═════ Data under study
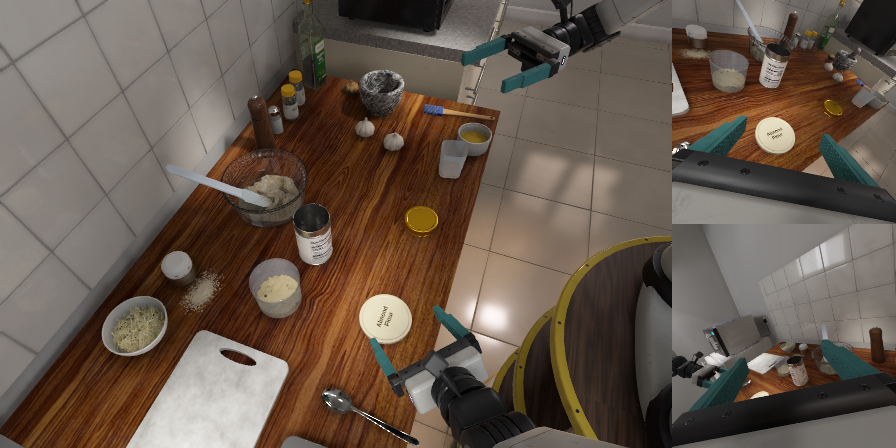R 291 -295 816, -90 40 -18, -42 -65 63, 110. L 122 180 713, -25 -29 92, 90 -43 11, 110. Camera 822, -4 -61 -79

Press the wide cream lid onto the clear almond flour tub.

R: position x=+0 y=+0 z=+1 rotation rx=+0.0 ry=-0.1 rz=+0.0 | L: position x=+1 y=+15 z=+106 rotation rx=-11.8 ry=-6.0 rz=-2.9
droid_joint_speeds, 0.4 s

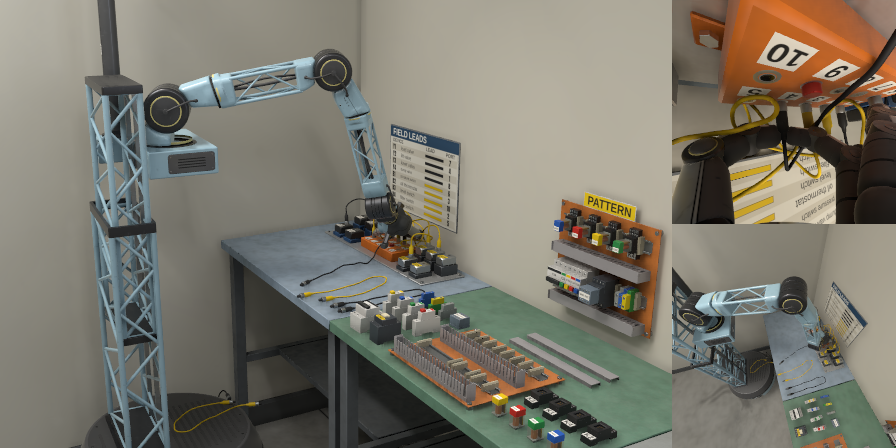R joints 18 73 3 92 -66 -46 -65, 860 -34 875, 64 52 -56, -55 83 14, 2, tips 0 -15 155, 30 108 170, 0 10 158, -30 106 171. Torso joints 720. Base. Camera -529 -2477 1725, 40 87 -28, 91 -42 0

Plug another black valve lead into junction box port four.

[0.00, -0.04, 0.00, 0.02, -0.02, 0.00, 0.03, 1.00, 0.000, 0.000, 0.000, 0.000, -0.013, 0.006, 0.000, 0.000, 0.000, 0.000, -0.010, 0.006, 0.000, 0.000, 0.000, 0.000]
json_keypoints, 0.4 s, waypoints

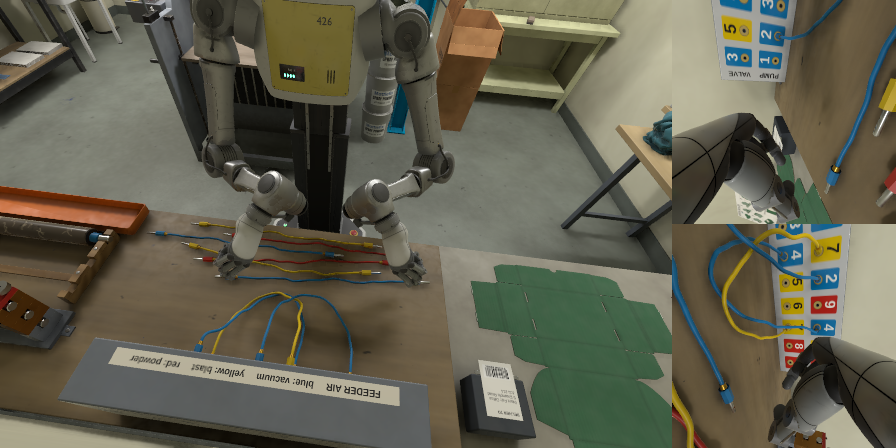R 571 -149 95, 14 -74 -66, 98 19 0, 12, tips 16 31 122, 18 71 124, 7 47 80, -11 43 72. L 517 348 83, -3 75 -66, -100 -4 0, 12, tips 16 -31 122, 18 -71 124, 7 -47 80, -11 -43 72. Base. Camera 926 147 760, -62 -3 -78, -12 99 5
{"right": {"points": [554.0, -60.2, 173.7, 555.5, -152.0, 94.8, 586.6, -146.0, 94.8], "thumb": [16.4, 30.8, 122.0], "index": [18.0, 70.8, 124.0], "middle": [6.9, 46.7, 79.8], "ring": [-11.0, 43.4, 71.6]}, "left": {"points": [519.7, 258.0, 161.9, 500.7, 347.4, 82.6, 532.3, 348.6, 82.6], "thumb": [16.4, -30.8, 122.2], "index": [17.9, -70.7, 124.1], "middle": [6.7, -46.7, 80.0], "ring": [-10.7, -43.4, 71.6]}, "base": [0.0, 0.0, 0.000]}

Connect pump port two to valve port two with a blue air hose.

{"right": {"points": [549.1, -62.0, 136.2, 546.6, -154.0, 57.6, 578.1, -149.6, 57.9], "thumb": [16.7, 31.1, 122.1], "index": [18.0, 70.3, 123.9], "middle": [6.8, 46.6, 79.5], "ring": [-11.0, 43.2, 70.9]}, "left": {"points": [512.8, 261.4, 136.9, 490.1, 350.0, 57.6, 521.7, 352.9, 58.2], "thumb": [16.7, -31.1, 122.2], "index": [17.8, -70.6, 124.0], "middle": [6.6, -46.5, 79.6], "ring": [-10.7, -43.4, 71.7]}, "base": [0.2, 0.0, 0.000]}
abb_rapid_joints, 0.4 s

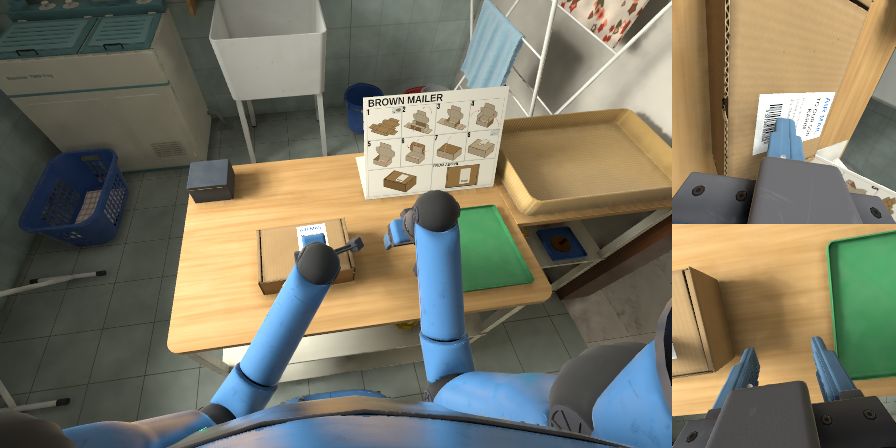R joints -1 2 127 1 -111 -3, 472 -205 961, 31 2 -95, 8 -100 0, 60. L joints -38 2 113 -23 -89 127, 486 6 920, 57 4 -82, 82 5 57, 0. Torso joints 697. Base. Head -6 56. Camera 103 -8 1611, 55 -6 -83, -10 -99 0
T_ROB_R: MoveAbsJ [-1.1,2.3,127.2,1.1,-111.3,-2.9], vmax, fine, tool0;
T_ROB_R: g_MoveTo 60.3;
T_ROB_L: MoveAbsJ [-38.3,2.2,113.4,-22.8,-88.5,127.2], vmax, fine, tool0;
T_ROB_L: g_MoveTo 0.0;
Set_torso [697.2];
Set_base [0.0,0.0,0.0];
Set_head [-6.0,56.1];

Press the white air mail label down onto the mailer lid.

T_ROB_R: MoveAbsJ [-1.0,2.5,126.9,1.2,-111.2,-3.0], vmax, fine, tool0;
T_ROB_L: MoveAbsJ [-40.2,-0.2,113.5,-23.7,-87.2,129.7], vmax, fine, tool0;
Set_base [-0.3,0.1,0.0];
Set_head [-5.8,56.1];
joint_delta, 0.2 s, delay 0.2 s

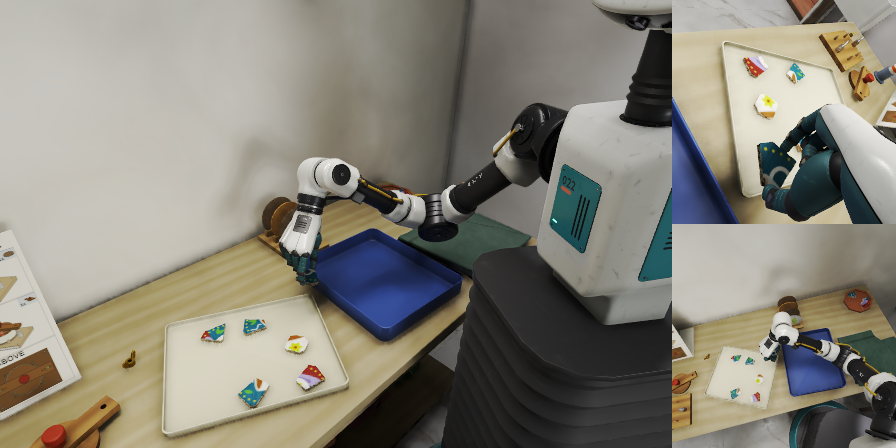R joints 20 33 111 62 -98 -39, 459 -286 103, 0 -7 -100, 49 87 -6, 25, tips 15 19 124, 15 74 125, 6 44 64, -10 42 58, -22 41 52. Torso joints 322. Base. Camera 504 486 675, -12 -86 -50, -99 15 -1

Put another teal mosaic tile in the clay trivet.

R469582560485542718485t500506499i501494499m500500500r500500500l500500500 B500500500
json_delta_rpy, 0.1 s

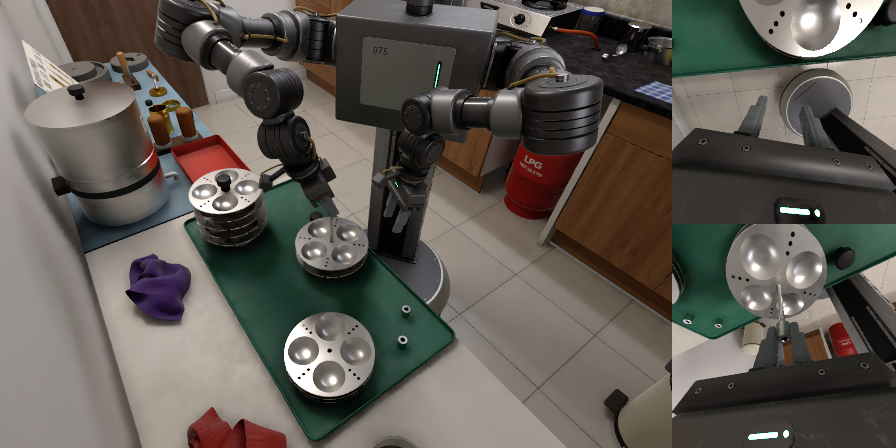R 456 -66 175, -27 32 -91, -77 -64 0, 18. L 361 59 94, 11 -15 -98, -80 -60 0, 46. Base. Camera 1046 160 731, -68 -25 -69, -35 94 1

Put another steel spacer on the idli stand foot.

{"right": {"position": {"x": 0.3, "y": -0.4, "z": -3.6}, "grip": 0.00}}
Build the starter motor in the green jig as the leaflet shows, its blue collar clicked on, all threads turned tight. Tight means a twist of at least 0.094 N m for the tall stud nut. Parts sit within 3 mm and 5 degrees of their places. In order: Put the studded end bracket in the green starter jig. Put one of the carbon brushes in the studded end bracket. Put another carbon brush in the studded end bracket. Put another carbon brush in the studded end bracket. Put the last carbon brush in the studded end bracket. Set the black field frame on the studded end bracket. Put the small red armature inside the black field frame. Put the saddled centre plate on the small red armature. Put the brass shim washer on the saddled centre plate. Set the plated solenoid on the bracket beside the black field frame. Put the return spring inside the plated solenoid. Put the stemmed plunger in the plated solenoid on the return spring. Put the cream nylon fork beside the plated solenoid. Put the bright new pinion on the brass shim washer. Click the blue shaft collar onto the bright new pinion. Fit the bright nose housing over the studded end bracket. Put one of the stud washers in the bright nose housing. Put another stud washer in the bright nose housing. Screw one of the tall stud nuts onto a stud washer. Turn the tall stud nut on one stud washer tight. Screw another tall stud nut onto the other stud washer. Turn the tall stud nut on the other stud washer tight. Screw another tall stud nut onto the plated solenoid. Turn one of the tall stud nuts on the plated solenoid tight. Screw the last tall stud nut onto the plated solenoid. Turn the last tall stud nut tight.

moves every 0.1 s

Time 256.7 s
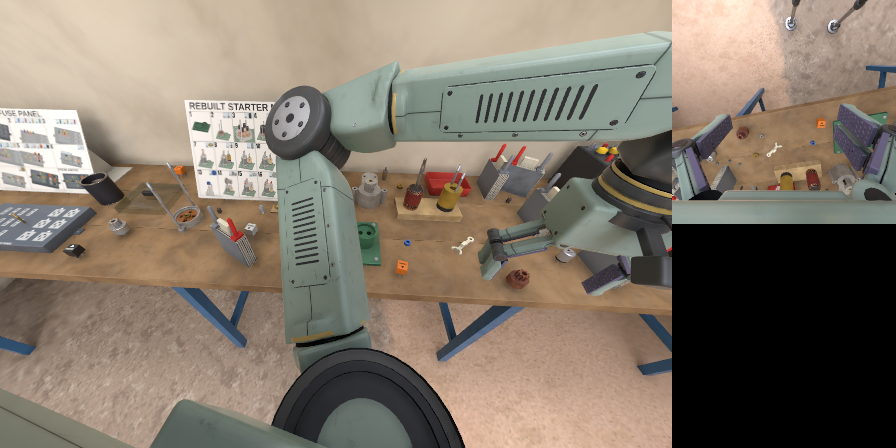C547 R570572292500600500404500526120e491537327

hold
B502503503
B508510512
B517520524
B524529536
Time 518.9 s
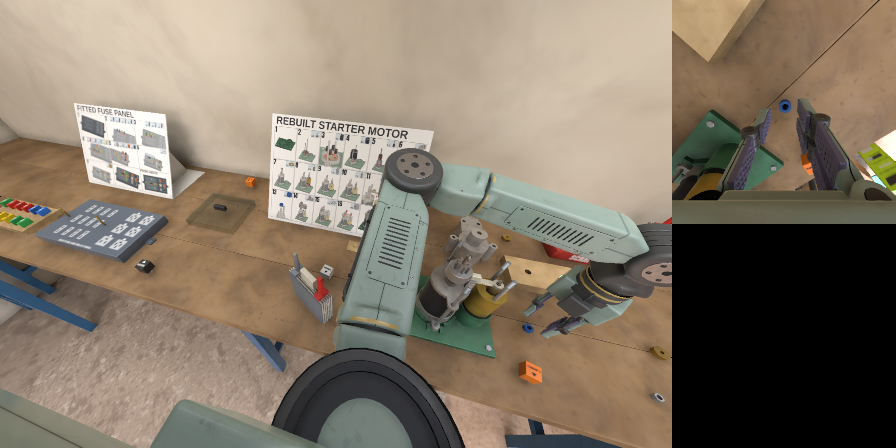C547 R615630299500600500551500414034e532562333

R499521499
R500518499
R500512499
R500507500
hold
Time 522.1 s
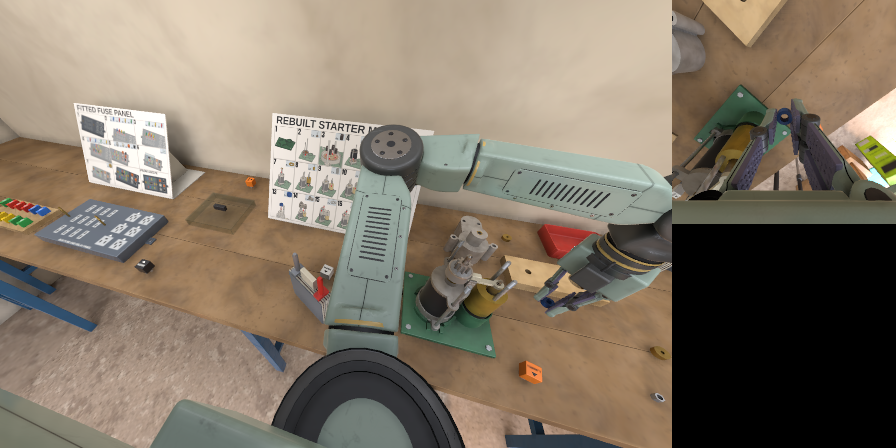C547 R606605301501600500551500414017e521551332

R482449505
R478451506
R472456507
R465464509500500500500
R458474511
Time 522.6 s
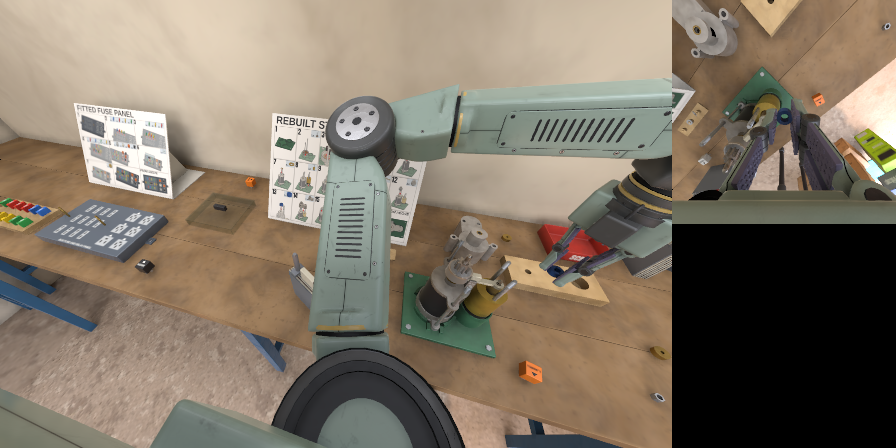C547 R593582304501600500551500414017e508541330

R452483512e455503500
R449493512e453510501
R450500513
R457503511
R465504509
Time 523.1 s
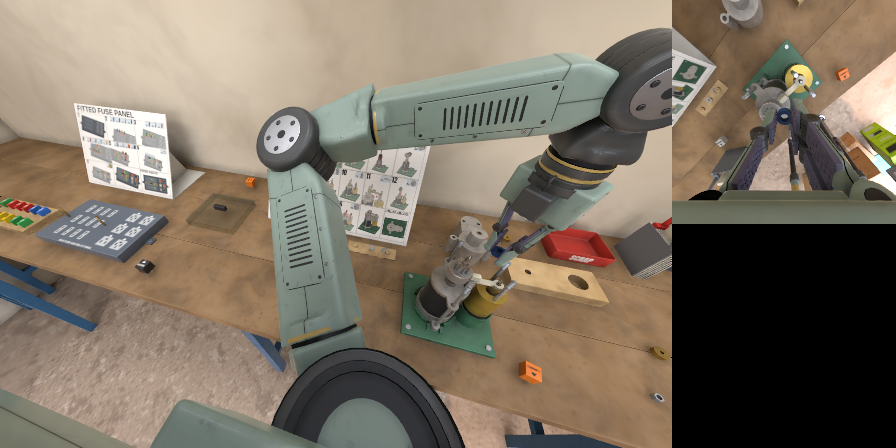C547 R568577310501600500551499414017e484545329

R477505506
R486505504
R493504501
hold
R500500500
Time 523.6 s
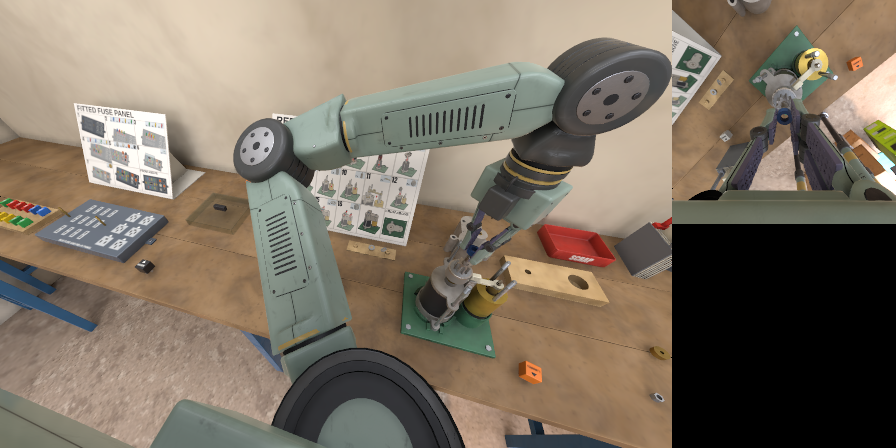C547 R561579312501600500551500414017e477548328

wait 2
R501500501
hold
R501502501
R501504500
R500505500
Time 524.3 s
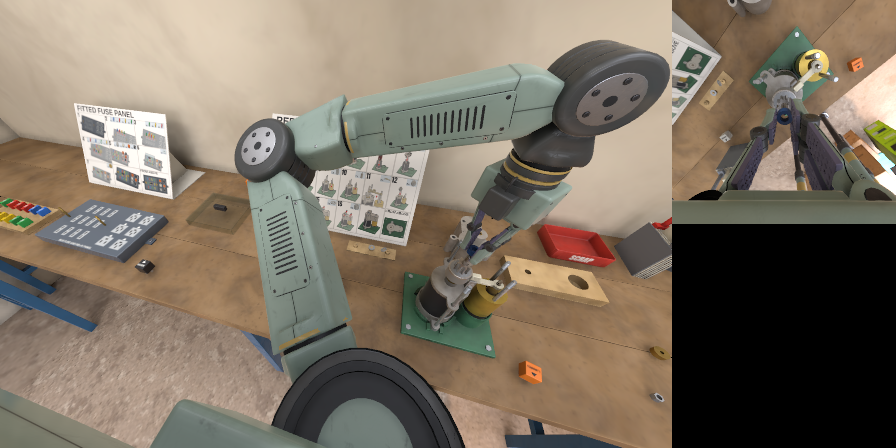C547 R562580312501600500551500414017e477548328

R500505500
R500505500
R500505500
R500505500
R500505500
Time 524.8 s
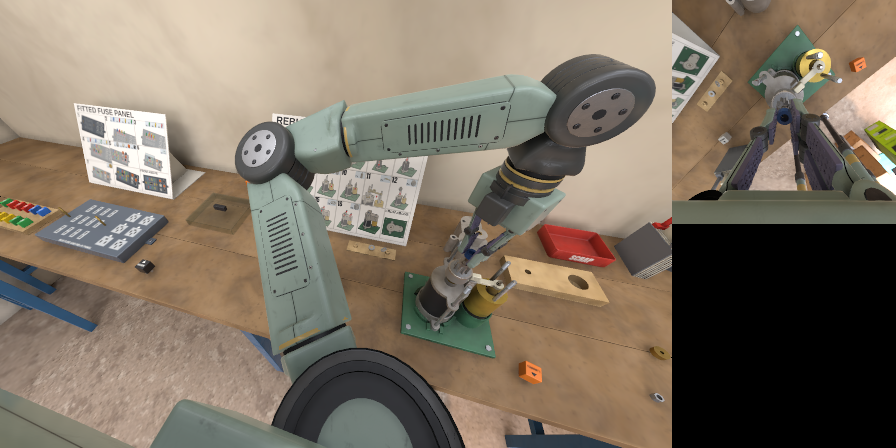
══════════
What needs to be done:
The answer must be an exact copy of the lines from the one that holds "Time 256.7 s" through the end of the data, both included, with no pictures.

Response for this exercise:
Time 256.7 s
C547 R570572292500600500404500526120e491537327

hold
B502503503
B508510512
B517520524
B524529536
Time 518.9 s
C547 R615630299500600500551500414034e532562333

R499521499
R500518499
R500512499
R500507500
hold
Time 522.1 s
C547 R606605301501600500551500414017e521551332

R482449505
R478451506
R472456507
R465464509500500500500
R458474511
Time 522.6 s
C547 R593582304501600500551500414017e508541330

R452483512e455503500
R449493512e453510501
R450500513
R457503511
R465504509
Time 523.1 s
C547 R568577310501600500551499414017e484545329

R477505506
R486505504
R493504501
hold
R500500500
Time 523.6 s
C547 R561579312501600500551500414017e477548328

wait 2
R501500501
hold
R501502501
R501504500
R500505500
Time 524.3 s
C547 R562580312501600500551500414017e477548328

R500505500
R500505500
R500505500
R500505500
R500505500
Time 524.8 s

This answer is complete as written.